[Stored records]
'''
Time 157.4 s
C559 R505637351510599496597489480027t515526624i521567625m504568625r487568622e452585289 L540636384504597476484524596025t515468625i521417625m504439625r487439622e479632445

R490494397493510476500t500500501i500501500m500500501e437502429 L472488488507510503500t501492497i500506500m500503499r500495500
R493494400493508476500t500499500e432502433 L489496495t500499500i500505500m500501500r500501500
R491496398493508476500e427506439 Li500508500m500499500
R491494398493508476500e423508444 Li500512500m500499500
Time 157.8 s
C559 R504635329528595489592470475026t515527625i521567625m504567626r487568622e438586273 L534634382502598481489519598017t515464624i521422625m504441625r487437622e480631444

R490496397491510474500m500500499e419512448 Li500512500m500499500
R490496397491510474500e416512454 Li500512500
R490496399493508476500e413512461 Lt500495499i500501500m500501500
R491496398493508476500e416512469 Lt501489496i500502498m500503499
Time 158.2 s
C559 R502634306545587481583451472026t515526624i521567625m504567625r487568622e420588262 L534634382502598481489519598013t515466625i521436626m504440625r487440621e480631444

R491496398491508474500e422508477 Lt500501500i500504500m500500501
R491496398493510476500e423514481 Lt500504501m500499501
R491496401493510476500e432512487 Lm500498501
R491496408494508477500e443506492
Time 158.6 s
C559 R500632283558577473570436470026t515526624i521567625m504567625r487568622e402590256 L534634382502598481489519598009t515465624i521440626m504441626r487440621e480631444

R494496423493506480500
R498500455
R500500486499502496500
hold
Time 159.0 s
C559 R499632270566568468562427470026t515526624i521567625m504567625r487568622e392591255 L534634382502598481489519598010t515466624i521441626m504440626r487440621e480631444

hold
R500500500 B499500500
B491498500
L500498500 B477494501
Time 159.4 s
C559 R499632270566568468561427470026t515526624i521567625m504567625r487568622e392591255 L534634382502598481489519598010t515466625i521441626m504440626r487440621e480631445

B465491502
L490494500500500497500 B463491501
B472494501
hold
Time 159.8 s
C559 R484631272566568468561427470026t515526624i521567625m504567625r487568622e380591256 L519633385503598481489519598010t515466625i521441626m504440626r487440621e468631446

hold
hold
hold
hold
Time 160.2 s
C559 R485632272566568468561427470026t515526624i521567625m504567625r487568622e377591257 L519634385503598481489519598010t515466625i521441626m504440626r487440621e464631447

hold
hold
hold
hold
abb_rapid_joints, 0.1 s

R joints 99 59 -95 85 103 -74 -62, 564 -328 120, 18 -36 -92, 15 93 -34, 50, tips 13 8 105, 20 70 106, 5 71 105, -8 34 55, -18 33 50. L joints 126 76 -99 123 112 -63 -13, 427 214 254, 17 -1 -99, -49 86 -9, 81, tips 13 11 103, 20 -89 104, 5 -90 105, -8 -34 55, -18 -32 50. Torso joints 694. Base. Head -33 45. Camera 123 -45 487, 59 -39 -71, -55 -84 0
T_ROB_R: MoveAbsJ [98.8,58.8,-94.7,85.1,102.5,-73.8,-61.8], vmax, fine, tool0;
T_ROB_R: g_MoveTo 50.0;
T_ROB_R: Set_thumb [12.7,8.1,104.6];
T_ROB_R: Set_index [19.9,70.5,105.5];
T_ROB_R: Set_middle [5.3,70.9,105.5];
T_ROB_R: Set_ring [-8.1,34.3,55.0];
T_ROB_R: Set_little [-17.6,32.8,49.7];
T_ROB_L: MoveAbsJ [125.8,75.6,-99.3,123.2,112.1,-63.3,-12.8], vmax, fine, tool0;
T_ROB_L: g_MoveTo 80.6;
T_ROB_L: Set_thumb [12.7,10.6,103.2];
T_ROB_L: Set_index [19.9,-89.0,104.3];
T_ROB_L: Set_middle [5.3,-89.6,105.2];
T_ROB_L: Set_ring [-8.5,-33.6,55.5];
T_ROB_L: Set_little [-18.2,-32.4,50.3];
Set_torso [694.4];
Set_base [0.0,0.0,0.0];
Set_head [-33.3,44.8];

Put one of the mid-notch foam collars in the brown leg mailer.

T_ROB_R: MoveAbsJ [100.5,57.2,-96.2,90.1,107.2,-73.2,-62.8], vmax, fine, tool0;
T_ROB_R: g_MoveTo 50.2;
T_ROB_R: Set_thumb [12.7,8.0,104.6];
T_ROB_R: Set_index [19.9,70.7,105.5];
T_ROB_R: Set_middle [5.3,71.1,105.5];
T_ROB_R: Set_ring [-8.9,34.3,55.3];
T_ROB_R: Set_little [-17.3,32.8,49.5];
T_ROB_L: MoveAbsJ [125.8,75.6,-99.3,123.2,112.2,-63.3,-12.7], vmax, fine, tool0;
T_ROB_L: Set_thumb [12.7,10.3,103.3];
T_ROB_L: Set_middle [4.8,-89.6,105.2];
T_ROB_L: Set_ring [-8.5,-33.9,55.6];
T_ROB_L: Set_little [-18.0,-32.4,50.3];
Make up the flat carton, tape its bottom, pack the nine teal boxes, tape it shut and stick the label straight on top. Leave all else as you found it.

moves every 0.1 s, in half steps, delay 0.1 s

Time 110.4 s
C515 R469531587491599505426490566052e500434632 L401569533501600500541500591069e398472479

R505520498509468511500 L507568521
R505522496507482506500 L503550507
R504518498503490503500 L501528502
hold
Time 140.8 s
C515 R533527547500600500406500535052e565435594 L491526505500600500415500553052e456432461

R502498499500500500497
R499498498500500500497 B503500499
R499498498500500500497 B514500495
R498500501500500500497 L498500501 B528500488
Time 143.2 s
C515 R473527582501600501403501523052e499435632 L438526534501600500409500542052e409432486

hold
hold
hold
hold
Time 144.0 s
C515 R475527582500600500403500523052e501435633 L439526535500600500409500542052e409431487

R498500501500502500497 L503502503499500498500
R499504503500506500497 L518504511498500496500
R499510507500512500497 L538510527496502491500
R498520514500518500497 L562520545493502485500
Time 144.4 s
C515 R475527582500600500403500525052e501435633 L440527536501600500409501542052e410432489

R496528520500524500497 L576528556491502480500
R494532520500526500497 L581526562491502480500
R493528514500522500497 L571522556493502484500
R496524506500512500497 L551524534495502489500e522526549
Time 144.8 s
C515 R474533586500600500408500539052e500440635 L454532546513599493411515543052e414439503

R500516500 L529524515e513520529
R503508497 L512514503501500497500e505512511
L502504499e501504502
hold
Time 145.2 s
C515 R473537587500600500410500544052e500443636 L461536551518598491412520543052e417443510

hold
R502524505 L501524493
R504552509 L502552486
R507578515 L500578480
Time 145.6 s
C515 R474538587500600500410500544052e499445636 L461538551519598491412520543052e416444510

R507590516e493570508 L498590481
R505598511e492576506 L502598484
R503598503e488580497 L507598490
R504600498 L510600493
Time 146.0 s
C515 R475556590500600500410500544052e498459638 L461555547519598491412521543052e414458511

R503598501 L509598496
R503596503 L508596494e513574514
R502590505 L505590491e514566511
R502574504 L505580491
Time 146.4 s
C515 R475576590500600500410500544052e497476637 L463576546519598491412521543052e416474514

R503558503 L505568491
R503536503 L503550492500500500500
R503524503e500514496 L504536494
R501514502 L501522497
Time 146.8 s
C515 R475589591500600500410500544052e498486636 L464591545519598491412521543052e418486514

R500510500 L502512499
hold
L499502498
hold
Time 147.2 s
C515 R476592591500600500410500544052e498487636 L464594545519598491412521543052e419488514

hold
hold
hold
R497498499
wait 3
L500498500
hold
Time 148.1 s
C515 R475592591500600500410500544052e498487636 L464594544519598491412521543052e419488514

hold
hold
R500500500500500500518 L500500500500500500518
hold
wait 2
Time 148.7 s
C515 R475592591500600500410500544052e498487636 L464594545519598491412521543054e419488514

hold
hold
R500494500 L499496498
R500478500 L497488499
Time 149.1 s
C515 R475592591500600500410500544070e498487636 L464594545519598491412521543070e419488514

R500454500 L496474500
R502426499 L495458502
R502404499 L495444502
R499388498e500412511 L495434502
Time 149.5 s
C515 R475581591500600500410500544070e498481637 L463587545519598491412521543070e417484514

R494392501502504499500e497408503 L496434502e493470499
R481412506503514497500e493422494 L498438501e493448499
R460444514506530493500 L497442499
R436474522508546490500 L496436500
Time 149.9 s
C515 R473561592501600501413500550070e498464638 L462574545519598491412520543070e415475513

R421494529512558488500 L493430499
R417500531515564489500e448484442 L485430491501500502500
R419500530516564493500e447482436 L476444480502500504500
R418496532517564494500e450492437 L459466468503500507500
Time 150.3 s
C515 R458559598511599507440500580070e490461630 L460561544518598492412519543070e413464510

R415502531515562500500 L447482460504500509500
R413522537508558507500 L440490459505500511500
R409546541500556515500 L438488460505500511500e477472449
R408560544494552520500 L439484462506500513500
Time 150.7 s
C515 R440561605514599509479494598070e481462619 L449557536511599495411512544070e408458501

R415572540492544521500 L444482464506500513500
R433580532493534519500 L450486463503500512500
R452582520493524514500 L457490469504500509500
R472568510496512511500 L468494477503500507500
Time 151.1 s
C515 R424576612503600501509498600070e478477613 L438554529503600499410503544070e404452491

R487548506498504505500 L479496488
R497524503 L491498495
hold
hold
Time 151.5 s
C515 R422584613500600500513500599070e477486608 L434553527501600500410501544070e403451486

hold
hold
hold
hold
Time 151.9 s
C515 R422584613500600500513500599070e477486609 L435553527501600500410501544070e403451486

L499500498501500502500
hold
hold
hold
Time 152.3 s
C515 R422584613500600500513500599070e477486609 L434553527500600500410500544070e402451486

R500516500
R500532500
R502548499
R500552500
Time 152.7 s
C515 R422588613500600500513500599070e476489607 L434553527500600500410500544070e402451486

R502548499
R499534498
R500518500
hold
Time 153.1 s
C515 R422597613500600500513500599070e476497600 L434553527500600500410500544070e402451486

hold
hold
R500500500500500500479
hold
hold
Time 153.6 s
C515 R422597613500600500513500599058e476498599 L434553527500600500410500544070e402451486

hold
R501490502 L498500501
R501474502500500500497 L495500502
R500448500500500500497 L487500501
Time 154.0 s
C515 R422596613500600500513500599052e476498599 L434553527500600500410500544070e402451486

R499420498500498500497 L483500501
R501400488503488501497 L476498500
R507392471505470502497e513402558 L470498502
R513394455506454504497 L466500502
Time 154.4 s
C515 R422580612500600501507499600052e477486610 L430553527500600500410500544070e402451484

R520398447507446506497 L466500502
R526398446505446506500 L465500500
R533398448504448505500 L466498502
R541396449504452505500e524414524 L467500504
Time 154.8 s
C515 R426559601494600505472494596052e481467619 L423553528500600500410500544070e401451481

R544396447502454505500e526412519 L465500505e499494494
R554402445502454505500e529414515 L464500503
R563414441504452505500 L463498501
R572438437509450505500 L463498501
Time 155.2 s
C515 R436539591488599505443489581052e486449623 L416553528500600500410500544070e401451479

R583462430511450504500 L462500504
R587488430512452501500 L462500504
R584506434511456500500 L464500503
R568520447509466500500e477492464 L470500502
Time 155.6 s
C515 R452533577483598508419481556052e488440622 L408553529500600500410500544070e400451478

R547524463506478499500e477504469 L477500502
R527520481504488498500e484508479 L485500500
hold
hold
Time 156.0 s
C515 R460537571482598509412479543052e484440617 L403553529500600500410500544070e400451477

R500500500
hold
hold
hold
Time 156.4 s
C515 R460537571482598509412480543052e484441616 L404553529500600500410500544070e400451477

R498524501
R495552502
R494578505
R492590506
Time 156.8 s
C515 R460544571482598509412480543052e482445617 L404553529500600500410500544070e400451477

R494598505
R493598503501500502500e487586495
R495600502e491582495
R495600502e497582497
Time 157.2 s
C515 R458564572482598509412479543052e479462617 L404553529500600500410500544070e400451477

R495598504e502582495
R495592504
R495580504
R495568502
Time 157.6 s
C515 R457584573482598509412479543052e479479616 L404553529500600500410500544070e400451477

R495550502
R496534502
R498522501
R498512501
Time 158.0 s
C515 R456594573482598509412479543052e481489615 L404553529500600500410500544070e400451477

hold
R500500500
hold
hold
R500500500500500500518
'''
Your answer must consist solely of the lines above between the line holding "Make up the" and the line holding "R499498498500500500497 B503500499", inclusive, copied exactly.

Make up the flat carton, tape its bottom, pack the nine teal boxes, tape it shut and stick the label straight on top. Leave all else as you found it.

moves every 0.1 s, in half steps, delay 0.1 s

Time 110.4 s
C515 R469531587491599505426490566052e500434632 L401569533501600500541500591069e398472479

R505520498509468511500 L507568521
R505522496507482506500 L503550507
R504518498503490503500 L501528502
hold
Time 140.8 s
C515 R533527547500600500406500535052e565435594 L491526505500600500415500553052e456432461

R502498499500500500497
R499498498500500500497 B503500499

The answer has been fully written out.